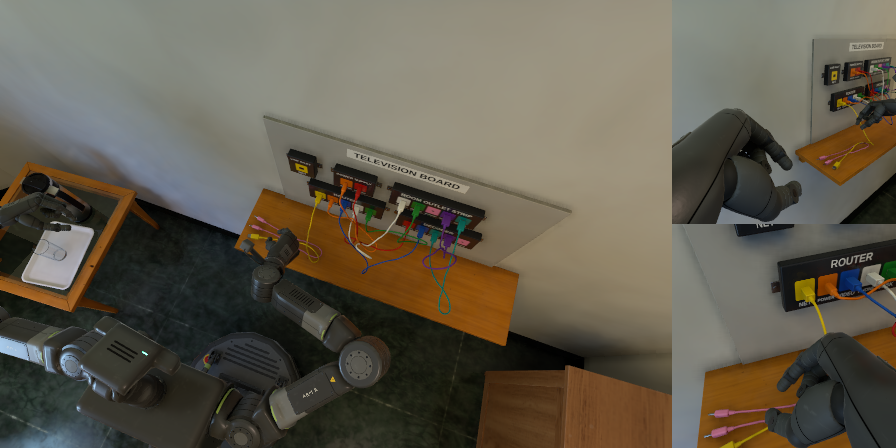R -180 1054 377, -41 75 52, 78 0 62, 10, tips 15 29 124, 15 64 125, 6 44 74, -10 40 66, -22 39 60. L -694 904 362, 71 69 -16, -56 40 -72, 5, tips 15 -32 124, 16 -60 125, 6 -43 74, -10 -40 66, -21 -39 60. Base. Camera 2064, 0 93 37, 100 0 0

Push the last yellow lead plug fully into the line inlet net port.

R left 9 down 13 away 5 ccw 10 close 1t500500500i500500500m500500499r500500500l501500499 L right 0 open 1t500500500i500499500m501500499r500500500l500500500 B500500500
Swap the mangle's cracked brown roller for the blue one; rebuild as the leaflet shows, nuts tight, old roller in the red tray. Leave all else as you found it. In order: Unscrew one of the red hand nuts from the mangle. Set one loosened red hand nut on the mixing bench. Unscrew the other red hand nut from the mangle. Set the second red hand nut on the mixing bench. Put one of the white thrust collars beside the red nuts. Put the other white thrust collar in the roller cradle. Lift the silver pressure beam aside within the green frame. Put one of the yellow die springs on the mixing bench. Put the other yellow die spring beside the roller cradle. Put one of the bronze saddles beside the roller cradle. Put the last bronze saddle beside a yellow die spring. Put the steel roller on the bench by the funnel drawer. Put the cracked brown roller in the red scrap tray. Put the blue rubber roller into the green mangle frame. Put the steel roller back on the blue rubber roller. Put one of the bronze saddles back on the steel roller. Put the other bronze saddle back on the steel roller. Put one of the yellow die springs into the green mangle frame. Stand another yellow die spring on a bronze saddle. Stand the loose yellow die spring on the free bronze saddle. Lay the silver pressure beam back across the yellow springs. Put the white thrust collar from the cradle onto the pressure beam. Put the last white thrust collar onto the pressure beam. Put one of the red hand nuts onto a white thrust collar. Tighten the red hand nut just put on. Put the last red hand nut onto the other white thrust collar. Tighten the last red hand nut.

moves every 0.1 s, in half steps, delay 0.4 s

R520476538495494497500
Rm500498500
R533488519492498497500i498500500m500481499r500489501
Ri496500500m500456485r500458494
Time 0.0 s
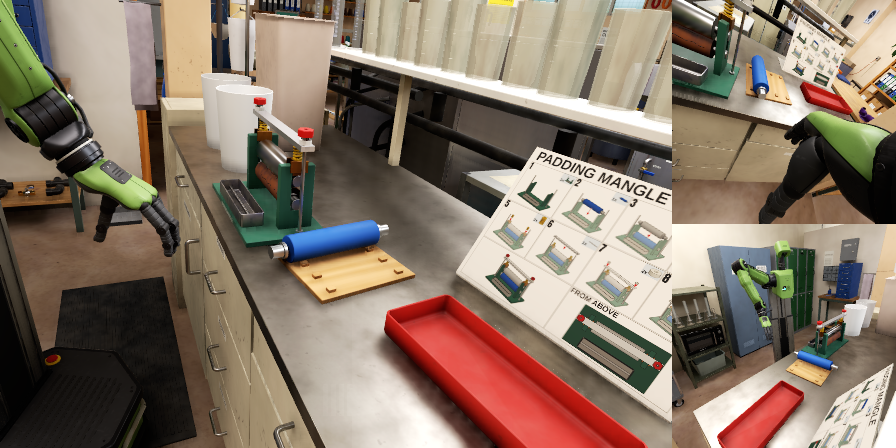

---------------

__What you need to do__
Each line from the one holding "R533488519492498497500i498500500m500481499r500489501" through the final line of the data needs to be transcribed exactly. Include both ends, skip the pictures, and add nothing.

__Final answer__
R533488519492498497500i498500500m500481499r500489501
Ri496500500m500456485r500458494
Time 0.0 s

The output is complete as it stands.